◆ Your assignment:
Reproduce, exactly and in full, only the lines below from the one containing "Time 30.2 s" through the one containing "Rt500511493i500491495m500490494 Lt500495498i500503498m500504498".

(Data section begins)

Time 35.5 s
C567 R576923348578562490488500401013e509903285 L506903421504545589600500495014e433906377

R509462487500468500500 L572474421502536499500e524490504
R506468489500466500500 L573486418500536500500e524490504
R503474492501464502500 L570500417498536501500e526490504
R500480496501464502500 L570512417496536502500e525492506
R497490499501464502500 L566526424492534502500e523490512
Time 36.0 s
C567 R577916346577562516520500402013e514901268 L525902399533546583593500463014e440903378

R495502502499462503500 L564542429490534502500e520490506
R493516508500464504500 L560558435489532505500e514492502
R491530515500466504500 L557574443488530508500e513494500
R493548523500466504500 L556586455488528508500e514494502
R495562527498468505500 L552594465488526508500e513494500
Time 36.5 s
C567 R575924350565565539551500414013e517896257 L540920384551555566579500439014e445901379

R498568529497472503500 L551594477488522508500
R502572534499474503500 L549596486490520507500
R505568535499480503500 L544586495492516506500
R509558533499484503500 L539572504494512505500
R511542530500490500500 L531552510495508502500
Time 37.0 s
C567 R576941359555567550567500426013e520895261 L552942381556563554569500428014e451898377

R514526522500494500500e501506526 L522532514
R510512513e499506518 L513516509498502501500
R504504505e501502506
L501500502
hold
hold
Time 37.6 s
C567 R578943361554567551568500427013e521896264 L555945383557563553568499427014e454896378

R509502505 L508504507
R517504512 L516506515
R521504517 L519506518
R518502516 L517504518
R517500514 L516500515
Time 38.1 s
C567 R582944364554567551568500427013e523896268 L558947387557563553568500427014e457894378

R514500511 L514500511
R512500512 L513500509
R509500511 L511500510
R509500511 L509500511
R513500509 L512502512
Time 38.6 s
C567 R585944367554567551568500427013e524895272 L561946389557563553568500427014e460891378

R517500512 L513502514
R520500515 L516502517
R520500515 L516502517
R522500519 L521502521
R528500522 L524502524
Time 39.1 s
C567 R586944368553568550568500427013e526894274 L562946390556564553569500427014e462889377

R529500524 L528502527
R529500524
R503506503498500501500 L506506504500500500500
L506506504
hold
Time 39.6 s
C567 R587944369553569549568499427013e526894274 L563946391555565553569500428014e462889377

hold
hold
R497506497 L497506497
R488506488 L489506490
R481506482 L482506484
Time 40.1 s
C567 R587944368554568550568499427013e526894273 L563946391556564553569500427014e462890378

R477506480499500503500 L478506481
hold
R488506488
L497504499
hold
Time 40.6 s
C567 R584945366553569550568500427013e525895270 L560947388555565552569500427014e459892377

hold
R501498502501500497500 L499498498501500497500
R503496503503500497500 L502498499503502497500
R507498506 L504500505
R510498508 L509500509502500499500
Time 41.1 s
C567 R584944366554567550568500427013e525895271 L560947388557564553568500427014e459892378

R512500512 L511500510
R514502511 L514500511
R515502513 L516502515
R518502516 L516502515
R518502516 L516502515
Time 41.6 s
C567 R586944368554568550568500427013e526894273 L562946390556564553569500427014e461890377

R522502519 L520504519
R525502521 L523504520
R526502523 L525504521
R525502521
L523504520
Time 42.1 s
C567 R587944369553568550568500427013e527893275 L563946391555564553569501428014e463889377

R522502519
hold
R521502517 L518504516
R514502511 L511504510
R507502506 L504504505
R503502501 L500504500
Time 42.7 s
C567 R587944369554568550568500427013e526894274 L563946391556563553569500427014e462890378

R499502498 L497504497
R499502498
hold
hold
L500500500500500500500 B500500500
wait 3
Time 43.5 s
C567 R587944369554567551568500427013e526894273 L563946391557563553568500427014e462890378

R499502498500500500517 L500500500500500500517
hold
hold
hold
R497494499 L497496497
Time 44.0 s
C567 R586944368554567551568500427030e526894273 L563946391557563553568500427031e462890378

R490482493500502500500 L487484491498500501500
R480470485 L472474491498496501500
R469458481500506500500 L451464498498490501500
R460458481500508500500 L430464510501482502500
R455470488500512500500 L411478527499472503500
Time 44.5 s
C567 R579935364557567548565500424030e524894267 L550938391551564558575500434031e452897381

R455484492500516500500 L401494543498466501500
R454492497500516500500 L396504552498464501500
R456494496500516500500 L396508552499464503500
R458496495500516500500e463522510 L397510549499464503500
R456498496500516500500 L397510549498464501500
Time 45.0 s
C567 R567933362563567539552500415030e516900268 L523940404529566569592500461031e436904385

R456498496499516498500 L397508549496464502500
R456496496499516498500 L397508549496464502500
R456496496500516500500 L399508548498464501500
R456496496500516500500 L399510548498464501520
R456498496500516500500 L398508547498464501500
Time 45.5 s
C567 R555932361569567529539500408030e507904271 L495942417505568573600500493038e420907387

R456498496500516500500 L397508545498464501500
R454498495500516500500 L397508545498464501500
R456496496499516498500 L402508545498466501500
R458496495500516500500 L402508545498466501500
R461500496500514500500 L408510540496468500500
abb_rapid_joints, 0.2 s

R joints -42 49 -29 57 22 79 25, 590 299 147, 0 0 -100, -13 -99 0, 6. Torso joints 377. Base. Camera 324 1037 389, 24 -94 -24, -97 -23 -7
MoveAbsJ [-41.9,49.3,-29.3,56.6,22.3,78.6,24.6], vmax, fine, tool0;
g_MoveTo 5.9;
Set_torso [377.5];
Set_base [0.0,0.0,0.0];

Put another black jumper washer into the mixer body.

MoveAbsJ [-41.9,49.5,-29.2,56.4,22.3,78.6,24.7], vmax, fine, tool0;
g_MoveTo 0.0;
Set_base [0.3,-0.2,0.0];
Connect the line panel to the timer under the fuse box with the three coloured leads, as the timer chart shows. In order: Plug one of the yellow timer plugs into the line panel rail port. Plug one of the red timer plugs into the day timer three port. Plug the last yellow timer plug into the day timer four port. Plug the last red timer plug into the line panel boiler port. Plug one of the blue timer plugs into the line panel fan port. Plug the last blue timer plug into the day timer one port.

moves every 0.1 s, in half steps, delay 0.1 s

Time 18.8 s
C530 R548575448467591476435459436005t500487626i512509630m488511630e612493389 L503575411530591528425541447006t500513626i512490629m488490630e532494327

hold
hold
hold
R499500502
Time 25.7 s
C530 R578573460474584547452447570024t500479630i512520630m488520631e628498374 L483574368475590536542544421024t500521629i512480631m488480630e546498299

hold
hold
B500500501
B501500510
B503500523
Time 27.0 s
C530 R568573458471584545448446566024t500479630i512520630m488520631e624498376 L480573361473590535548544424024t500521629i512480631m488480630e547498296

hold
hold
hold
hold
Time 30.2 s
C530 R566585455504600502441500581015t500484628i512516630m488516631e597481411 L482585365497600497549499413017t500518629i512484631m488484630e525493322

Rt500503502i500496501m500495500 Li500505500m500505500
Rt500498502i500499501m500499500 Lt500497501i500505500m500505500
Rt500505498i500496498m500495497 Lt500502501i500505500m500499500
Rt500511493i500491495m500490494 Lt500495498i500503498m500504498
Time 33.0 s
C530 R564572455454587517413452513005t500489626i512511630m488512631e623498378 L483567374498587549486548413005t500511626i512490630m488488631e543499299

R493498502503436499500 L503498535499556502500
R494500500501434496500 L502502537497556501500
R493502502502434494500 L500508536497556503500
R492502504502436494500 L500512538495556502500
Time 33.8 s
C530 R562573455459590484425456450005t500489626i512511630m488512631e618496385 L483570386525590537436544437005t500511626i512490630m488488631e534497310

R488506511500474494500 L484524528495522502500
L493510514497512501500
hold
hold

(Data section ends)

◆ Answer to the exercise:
Time 30.2 s
C530 R566585455504600502441500581015t500484628i512516630m488516631e597481411 L482585365497600497549499413017t500518629i512484631m488484630e525493322

Rt500503502i500496501m500495500 Li500505500m500505500
Rt500498502i500499501m500499500 Lt500497501i500505500m500505500
Rt500505498i500496498m500495497 Lt500502501i500505500m500499500
Rt500511493i500491495m500490494 Lt500495498i500503498m500504498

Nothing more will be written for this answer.